The lazy Sunday vibe is washing over a warmed up crowd at Hyde Park as they wait in anticipation of tonight’s headliner, musical maestro Paul Simon (of Simon and Garfunkel fame). There’s an overtly different feeling in the air compared to last night’s Bruce Springsteen show, fans this evening are relaxed and calm as well as being of an over-all older age group and there’s something rather nice about it.
Opening with soft bluesy ‘Kodachrome’ to a round of appreciative but grown-up cheers and applause, Paul Simon steadily rides through the song in his so-laid-back-he’s-almost-horizontal way but the sound gets a little bit washed out in ‘50 Ways to Leave Your Lover’. He is then joined on stage by “… a great hero of mine, Jimi Cliff” (sporting gold sequinned trainers no less!) who gives the reggae edge to the proceedings with ‘The Harder They Come’ and ‘Many Rivers To Cross’.
Moving on to Simon’s decisive African Township influenced ‘Graceland’, which caused quite a stir back in ’86, is tonight reverential, and is felt all over again as the formidable Ladysmith Black Mambazo take to the stage to do it justice. There’s no formal ceremony about this show, it’s unassuming but special, and the likes of ‘Homeless’ and ‘Diamonds on the Soles of Her Shoes’ seem to take the breath away from the awed onlookers.

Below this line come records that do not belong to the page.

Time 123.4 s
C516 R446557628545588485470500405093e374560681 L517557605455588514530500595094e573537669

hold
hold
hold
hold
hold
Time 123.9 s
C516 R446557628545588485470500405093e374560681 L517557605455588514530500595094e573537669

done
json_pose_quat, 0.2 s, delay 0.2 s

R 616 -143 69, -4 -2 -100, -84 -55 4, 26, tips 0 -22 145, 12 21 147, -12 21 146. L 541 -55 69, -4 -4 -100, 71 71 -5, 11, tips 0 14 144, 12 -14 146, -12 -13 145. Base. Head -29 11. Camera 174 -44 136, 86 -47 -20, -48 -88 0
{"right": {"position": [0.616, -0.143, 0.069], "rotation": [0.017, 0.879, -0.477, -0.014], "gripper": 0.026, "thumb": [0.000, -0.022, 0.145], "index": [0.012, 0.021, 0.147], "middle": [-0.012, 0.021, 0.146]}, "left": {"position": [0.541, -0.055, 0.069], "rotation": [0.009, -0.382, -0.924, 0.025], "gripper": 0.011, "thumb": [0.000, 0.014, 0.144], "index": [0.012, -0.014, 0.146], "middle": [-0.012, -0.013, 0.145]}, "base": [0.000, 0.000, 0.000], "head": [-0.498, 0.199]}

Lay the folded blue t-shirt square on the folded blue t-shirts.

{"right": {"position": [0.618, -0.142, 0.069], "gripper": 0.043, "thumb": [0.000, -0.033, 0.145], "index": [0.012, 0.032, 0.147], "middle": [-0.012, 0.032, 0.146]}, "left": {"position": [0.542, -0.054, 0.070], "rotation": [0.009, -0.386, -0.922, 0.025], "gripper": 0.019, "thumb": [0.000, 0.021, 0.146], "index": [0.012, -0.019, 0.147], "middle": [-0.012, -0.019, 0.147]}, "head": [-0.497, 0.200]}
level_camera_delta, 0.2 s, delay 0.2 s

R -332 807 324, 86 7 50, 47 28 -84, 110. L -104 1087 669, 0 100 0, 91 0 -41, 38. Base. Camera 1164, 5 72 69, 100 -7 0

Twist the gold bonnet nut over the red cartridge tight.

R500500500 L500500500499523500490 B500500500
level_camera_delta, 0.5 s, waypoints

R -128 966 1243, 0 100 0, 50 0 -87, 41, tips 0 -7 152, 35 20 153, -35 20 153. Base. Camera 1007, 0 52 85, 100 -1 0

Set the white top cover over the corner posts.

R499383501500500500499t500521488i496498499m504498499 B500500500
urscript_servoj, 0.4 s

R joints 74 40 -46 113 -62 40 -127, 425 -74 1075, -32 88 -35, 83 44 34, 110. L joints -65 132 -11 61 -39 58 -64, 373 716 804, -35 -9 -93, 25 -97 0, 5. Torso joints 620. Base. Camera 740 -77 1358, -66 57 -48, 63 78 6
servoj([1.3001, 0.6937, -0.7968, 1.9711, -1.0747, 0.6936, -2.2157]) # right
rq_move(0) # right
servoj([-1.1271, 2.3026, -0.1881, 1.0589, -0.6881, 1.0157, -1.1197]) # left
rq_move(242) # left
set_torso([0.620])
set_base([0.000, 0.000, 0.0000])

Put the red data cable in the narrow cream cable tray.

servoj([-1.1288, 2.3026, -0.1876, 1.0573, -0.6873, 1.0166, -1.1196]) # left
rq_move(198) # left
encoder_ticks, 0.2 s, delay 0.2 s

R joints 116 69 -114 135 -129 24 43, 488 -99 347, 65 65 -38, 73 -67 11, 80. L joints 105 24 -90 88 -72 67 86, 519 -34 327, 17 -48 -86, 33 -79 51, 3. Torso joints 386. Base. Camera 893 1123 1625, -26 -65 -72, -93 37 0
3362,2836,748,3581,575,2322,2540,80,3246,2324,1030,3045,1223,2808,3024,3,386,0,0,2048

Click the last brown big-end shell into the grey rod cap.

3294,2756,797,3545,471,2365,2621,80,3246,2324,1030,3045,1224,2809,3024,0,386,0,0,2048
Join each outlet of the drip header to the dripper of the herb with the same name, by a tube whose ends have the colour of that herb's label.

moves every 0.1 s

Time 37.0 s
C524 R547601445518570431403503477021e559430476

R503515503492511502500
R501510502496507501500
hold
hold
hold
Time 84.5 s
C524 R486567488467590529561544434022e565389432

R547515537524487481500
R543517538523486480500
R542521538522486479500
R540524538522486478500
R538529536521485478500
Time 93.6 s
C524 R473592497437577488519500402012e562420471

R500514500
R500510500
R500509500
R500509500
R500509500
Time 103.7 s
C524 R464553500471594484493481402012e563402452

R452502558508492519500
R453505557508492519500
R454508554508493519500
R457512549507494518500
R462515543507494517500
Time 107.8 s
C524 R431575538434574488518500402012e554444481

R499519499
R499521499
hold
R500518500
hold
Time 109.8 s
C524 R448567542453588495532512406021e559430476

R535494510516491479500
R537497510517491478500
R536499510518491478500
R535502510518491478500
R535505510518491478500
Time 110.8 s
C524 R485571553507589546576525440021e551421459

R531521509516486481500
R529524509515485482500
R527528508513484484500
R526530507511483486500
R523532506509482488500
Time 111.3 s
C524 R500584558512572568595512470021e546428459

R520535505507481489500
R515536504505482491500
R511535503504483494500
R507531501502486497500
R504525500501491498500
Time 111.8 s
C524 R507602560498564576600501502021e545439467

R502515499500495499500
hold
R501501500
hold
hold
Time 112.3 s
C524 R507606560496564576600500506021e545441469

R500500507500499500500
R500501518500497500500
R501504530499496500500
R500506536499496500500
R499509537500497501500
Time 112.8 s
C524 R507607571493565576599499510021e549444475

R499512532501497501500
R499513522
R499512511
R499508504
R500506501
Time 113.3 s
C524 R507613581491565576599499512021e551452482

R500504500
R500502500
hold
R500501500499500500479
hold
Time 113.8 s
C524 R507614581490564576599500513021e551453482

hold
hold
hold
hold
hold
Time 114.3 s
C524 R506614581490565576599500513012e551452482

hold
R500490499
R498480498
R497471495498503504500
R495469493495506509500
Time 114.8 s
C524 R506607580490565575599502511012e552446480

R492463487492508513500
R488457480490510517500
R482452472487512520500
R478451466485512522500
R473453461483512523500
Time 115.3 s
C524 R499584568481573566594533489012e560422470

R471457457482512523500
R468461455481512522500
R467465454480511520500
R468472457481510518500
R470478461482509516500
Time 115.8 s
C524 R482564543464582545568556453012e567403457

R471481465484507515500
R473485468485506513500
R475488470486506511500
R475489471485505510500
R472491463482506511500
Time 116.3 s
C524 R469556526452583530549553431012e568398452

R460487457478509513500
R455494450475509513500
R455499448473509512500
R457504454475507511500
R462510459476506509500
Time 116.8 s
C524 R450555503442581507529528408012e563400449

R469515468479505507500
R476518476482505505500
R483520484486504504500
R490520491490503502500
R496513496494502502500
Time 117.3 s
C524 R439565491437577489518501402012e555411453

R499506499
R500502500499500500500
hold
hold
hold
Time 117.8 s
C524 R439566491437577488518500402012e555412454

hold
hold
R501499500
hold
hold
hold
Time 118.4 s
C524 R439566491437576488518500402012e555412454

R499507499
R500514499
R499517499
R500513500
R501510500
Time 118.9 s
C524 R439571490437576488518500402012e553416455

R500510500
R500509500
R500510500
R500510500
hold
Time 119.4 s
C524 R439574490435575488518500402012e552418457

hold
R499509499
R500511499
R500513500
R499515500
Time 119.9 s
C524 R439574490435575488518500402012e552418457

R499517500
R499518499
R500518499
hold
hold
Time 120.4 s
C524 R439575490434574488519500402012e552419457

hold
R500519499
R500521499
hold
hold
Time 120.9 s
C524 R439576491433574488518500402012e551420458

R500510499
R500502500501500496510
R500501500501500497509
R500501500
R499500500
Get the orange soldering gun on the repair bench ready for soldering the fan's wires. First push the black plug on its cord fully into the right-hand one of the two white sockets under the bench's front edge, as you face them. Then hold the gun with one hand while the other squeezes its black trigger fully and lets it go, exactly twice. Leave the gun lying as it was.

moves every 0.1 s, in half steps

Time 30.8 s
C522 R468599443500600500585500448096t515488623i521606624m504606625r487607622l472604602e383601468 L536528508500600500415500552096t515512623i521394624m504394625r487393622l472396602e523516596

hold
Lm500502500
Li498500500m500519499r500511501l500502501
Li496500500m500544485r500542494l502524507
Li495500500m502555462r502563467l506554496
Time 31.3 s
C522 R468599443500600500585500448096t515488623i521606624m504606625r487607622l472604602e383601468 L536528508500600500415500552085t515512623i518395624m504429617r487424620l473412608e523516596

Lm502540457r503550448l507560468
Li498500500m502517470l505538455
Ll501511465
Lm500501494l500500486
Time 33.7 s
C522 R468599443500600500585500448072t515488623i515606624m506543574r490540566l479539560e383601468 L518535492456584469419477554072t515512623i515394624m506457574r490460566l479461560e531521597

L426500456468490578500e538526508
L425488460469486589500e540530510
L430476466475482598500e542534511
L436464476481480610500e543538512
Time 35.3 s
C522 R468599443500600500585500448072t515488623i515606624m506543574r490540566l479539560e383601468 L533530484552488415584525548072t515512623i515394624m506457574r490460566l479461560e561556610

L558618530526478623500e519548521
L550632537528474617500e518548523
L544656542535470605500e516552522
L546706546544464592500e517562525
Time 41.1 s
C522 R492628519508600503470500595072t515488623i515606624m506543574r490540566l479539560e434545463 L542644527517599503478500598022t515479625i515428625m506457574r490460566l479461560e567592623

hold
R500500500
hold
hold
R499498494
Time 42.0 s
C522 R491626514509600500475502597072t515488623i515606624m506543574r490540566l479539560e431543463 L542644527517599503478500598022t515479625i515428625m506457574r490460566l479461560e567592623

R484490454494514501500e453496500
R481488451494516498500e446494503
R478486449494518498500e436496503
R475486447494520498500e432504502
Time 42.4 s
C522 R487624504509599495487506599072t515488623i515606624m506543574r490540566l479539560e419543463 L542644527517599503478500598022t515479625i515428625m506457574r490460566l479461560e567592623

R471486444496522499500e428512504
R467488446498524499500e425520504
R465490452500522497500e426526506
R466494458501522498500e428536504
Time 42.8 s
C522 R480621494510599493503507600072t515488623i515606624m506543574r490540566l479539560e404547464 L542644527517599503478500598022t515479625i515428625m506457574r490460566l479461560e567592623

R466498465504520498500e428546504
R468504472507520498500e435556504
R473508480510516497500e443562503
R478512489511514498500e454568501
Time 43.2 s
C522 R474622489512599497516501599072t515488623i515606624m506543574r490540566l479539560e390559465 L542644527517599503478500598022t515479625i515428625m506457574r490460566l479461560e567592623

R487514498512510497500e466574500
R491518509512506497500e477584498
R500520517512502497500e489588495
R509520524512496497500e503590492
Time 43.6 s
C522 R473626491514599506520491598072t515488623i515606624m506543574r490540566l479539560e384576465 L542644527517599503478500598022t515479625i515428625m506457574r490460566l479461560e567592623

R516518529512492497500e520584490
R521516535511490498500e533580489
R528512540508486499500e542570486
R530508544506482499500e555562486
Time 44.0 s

When Hugo Masekela comes out for a spirited ‘Mandela’ as the sun shines down, people are warming up their dancing feet and with two encores featuring the likes of Simon & Garfunkel hit ‘The Sound of Silence’ and ‘Still Crazy After All These Years’, he rounds off the Sunday jam session with an easy casual manner. This was undoubtedly Paul Simon at his best, but it smacked of a quiet comedown for Hard Rock Calling rather than a sensational out-with-a-bang type of affair and the crowd definitely began to wane from around 9pm in favour of early tubes and soft beds.